Showing posts with label LB Productions. Show all posts
Showing posts with label LB Productions. Show all posts

Monday, February 20, 2023

The Puzzle Master, by David Morrell

"The Puzzle Master," by David Morrell, in Playing Games, edited by Lawrence Block, LB Productions, 2023.


 This is the second story by Morrell to appear here. 

Quentin has just finished his latest mystery novel and is getting antsy waiting for his editor's reaction.  His wife Beth suggests they kill some time putting a jigsaw puzzle together.  

The illustration on [the box] showed what looked like a square in a New England village, with rustic shops, Victorian houses behind them, and a tree-covered hill in the distance.  A farmer's market was in progress.  Smiling families paused at tables that displayed tomatoes, peppers, apples, and jars of what a sign said was strawberry jam.

Sounds charming, doesn't it?

They have such a good time that they start working on another puzzle, created by the same artist.  Is this the same village?  Are they seeing some of the same people?  And is something... wrong with this picture somehow?

There are seven puzzles and if you work them in the order they were created (you need to put them together because you can't see all the details from the box cover), they seem to tell a story.  Or so Quentin, the mystery writer suspects.  

Clever story, cleverly told.

 I don't usually talk about runners-up, but the proceeding story in the book, "Lightning Round," by Warren Moore, made it hard to choose.

 

Sunday, August 15, 2021

The Skull Collector, by Joe R. Lansdale


"The Skull Collector," by Joe R. Lansdale, in Collectibles, edited by Lawrence Block, LB Productions, 2021.

This is Lansdale's third appearance here.  

If a story is told in first person, style is character.  Here is our heroine describing her boss, a fence, dealing with a dissatisfied customer:

"He was a tough old guy, Ruby said.  Big, cold crack walnuts with harsh language, chase a squirrel up a tree with bad breath.

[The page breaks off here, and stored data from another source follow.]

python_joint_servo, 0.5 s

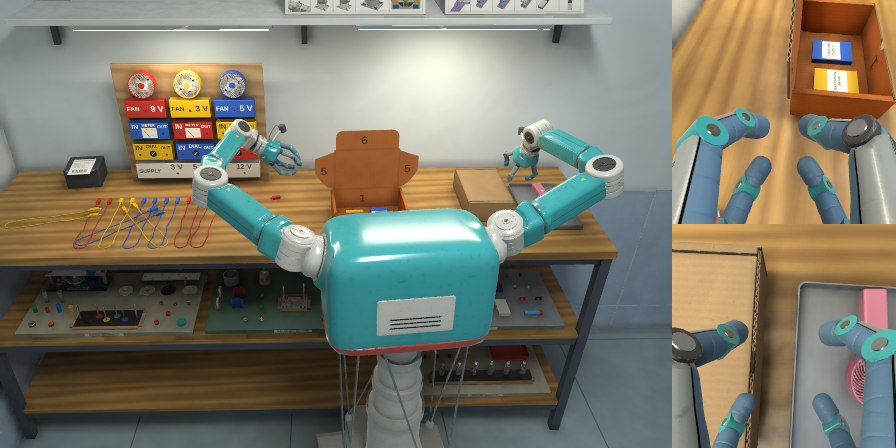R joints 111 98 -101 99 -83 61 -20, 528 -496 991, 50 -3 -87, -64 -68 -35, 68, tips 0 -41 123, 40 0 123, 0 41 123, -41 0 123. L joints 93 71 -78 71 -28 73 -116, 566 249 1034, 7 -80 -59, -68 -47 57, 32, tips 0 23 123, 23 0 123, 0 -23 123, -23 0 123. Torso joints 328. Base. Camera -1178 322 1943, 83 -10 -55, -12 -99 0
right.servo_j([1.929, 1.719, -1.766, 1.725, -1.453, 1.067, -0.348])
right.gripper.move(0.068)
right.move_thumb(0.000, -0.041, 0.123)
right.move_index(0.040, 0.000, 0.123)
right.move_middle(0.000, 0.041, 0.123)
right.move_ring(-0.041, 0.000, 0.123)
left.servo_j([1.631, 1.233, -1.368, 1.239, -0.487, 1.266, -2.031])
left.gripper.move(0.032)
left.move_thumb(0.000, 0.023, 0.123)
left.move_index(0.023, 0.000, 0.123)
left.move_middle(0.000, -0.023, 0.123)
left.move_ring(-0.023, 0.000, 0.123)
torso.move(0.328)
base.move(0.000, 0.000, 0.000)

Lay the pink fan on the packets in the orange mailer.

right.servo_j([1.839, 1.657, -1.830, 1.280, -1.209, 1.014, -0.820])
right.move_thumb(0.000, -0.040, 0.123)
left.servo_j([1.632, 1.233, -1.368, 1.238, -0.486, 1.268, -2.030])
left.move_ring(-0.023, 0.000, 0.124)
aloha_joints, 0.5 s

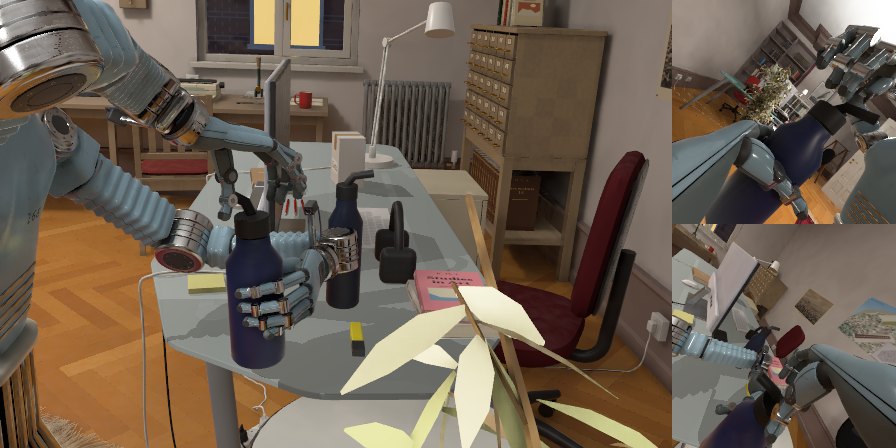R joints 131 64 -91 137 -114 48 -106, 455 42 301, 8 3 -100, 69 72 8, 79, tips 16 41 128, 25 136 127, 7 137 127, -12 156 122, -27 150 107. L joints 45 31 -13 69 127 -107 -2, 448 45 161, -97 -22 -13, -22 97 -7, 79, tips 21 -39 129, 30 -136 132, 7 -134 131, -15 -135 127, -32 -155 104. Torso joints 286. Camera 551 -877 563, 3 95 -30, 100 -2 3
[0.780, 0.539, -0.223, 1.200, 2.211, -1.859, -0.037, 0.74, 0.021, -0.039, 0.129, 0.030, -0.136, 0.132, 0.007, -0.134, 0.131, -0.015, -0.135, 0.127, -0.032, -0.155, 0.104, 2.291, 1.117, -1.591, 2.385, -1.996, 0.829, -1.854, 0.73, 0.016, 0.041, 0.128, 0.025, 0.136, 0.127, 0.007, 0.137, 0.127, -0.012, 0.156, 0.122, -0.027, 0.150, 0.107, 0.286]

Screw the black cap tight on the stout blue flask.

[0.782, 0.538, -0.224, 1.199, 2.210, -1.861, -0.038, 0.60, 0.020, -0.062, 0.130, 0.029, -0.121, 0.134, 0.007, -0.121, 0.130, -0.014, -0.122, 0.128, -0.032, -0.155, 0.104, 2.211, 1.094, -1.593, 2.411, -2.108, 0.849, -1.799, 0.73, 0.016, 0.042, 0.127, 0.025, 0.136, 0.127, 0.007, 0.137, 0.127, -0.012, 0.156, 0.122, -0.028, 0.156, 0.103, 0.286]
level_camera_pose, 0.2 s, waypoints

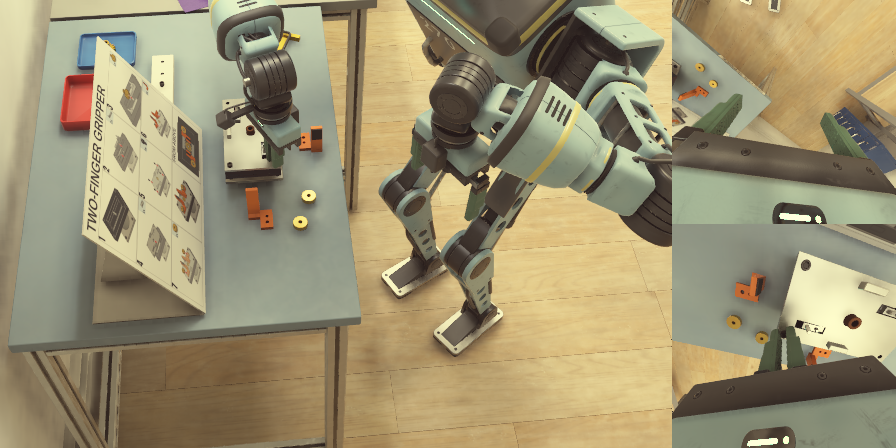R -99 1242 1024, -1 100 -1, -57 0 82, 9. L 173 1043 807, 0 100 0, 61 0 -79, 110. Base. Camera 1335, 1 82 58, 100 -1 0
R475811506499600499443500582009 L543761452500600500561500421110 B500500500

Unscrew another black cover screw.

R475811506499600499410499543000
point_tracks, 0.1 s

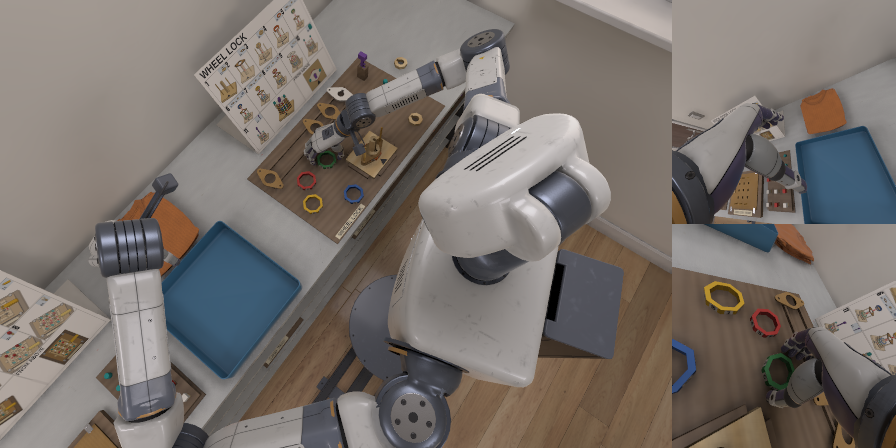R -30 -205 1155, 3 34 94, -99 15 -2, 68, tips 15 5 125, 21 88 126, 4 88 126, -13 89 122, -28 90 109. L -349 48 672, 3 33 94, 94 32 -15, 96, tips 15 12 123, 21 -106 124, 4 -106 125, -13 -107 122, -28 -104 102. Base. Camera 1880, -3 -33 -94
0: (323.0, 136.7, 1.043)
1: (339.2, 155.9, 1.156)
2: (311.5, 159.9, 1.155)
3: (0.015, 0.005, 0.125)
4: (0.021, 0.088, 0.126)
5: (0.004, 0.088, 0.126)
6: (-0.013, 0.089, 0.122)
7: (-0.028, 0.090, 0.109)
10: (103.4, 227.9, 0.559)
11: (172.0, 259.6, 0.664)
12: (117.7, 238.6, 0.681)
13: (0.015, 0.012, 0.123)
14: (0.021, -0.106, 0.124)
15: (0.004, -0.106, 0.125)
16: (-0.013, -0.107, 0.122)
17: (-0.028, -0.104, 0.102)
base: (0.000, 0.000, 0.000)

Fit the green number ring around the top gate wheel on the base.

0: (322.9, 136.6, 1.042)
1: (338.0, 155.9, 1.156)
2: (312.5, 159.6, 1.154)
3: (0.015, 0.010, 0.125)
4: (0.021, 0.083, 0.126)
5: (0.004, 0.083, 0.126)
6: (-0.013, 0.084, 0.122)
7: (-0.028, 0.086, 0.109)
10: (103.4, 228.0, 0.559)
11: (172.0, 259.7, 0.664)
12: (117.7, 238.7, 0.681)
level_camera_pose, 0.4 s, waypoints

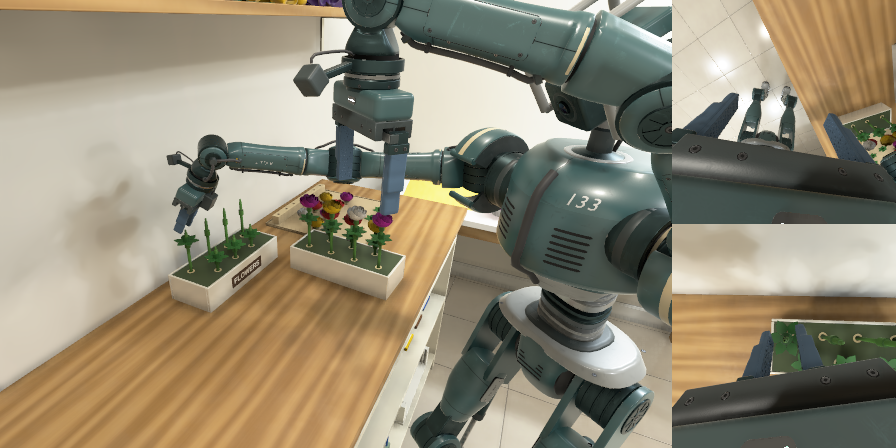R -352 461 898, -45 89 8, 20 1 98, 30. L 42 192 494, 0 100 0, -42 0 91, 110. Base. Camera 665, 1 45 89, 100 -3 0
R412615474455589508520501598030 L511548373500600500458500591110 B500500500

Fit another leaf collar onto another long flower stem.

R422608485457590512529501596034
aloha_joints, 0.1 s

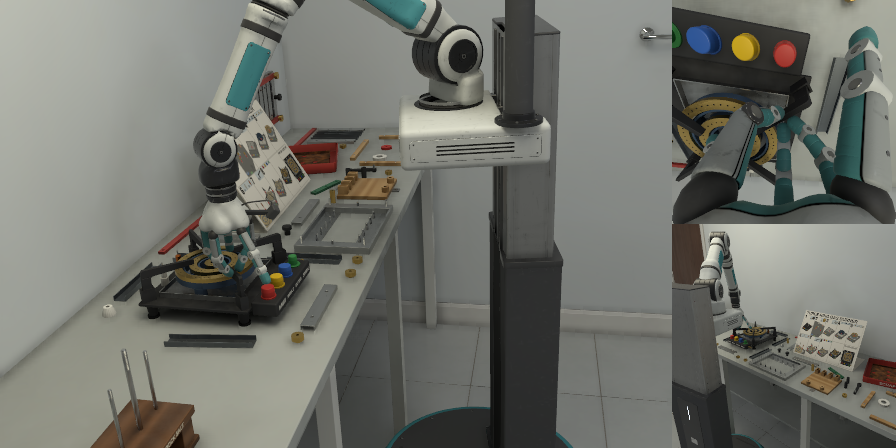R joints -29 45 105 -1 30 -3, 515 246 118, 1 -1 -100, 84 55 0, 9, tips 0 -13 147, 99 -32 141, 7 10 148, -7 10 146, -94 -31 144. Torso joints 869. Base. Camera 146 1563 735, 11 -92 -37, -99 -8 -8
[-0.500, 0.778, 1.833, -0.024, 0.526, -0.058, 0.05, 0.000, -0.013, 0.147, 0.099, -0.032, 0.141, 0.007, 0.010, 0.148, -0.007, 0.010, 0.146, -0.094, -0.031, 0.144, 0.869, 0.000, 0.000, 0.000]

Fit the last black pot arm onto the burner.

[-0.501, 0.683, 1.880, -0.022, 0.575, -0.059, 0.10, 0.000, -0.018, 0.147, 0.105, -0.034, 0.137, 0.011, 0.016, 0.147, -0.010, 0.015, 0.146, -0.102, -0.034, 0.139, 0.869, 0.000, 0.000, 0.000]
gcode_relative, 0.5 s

She had to use an axe handle to sort the guy out a little.  It wasn't too bad.  He was able to leave on his own, though not without a certain amount of pain and difficulty..."  

That tells you a lot about Ruby, sure, but we also find out a lot about the narrator, especially that "It wasn't too bad." What does she consider a real problem?

Ruby has been hired by a Texas bigwig to steal a skull form a cemetery  -- I'll leave the reason for that a secret -- and she ropes our heroine in.  Things get worse.  Then they get worse.  And... you get the idea.

Here is the assistant fence describing the hasty exit made by two thugs: "Bridge Support and his Kemosabe left out of there so fast they didn't even leave body odor."

Sunday, October 25, 2020

Goon #4, by Tod Goldberg


 "Goon #4," by Tod Goldberg, in The Darkling Halls of Ivy, edited by Lawrence Block, LB Productions, 2020.

It makes sense that this story appears in an anthology edited by Lawrence Block because the main character reminds me of Block's meditative hitman, Keller.

Goon #4 (his mama named him Blake) is an ex-military thug, now specializing in high-risk assignments, bodyguarding bad guys or making bad guys wish, in one final moment, that they had hired bodyguards.

Blake has made enough money to retire.  But what to do now?  He decides to go to college and winds up, more or less by accident, in a class on radio performing.  Here he is pondering the building in which the class is taught:

Whole place was maybe 2,500 square feet and could be attacked from about twenty-nine different angles.  A totally unsafe spot to conduct an op... but Blake guessed it was probably fine for learning.

So Blake may be has a little trouble separating his past life from his current one.  And when a professor gives him an assignment, rest assured that he takes all assignments seriously.  Perhaps too seriously...

A fun and quirky story.



Sunday, October 18, 2020

Alt-AC, by Warren Moore


 "Alt-AC," by Warren Moore, in The Darkling Halls of Ivy, edited by Lawrence Block, LB Productions, 2020.

This is the second appearance here by Warren Moore.  It ranges between the amusing and startling.

I may be prejudiced in favor of this tale because I am both an academic and the father of an academic, so I sympathize with both generations represented here.

Roger Patterson possesses a newly minted PhD. in medieval English.  He has been in Kalamazoo for the annual conference on medieval studies and he offers a Senior Scholar a trip to the airport.  Beggs, the Senior Scholar, turns out to be a historian, with a comfy job of the kind Patterson will probably never get.

Patterson is on the market (a phrase that  "made him feel like a haunted house.  Or a slightly bruised avocado") at a time when there are over a hundred people applying for every position.  He is likely to wind up teaching at  "the Swamp County School of Mortuary Science and Transmission Repair."   Or worse he may need to find an alternative to academia, the dreaded "Alt-AC."

The writing is hilarious but I found myself thinking: this is a book of crime stories.  So somebody has to get naughty, right?  Don't worry.  Somebody does.